Мы рассаживаемся в уже давно негласно ставшую «нашей» кабинку. Ее занимают редко, оставляя для нас, особенно, когда Антон с Эдиком дают представление. Тохи еще не видно, а Эд летит в гримерку готовится.

— Как-то мы слабо оторвались, — бормочет Глеб, заказывая ящик шампанского. — И девочкам тоже, — проследив за моим взглядом, он кивает на кабинку с Полиной и Ксаной.

Но нас, кажется, уже опередили, — по крайней мере, у девчонок на столике уже открыто несколько бутылок и полно закусок. Или они тоже отмечают покупку машины? Да, повод неплохой. Особенно, когда это отмывание еще и спонсирует тот, кто эту же машинку тебе и прикупил.

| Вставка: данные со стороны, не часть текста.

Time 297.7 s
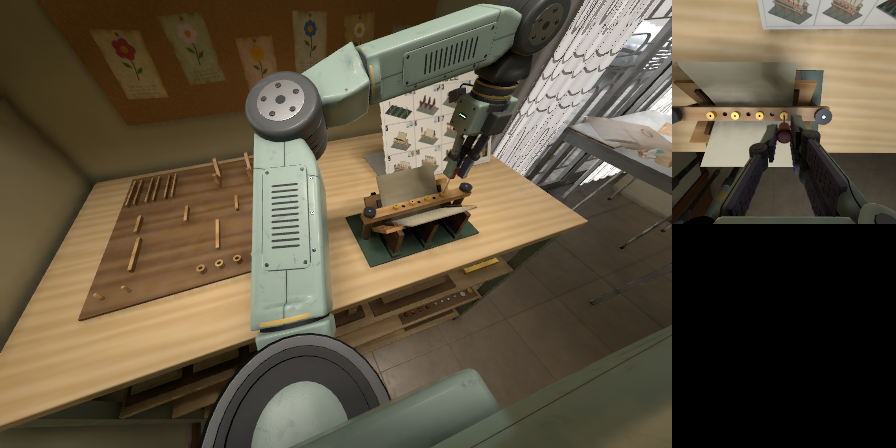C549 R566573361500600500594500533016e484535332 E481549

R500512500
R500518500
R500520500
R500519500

Я напрягаюсь, высматривая глазами Леру, — в прошлый раз она была с ними. Не совсем вообще понятна эта дружба, скорее, было бы логично, если бы она сошлась с девчонками из общаги. А так… Что у нее может быть с ними общего? Разве что она тоже собирается здесь танцевать.

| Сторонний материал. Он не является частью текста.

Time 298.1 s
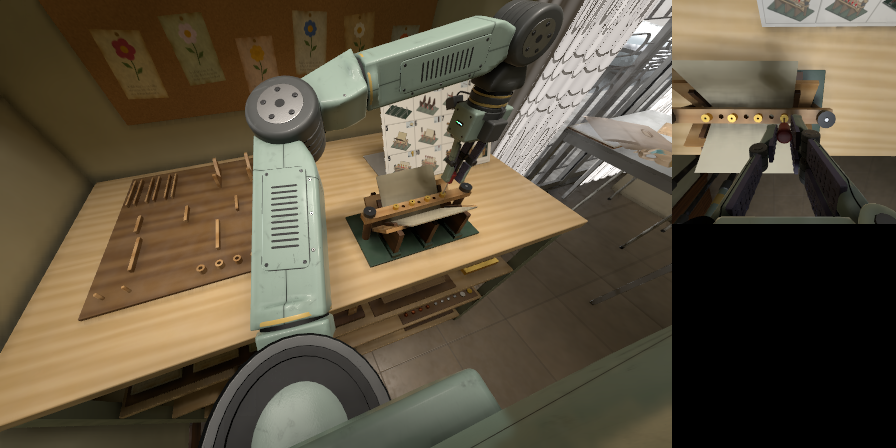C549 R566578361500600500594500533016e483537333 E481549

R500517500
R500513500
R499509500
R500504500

А вот этого я уже принять не могу. Кулаки снова сжимаются, до боли, стоит мне только представить, как Лера выходит здесь на сцену. Ну да, это, конечно, не сприптиз, да и кабинок для приватных танцев здесь нет, заведение другого класса, и все же… Нет, я физически не вынесу, если на нее, полуодетую, будут пялиться потные мужики, по ночам представляя себе, что бы они с ней сделали, а она будет извиваться перед ними всем телом со своей самой соблазнительной улыбкой в мире… Бля, да я же разнесу здесь все на хрен! Или возьму кредит, попав в вечную долговую яму и выкуплю весь этот блядский ночник! Но первое гораздо реальнее, чем второе…

— Ты снова скис, — Шиманский, со своей вечной проницательностью, выдергивает меня из моих садо-мазо сексуальных фантазий. Ну, а по-другому это не назвать, — потому что крышу сносит от одного представления Валеры на сцене в этих тряпках, которые они здесь называют одеждой. И скулы сводит от ненависти к каждому, кто только бросит на нее взгляд. Прямо до хруста зубов.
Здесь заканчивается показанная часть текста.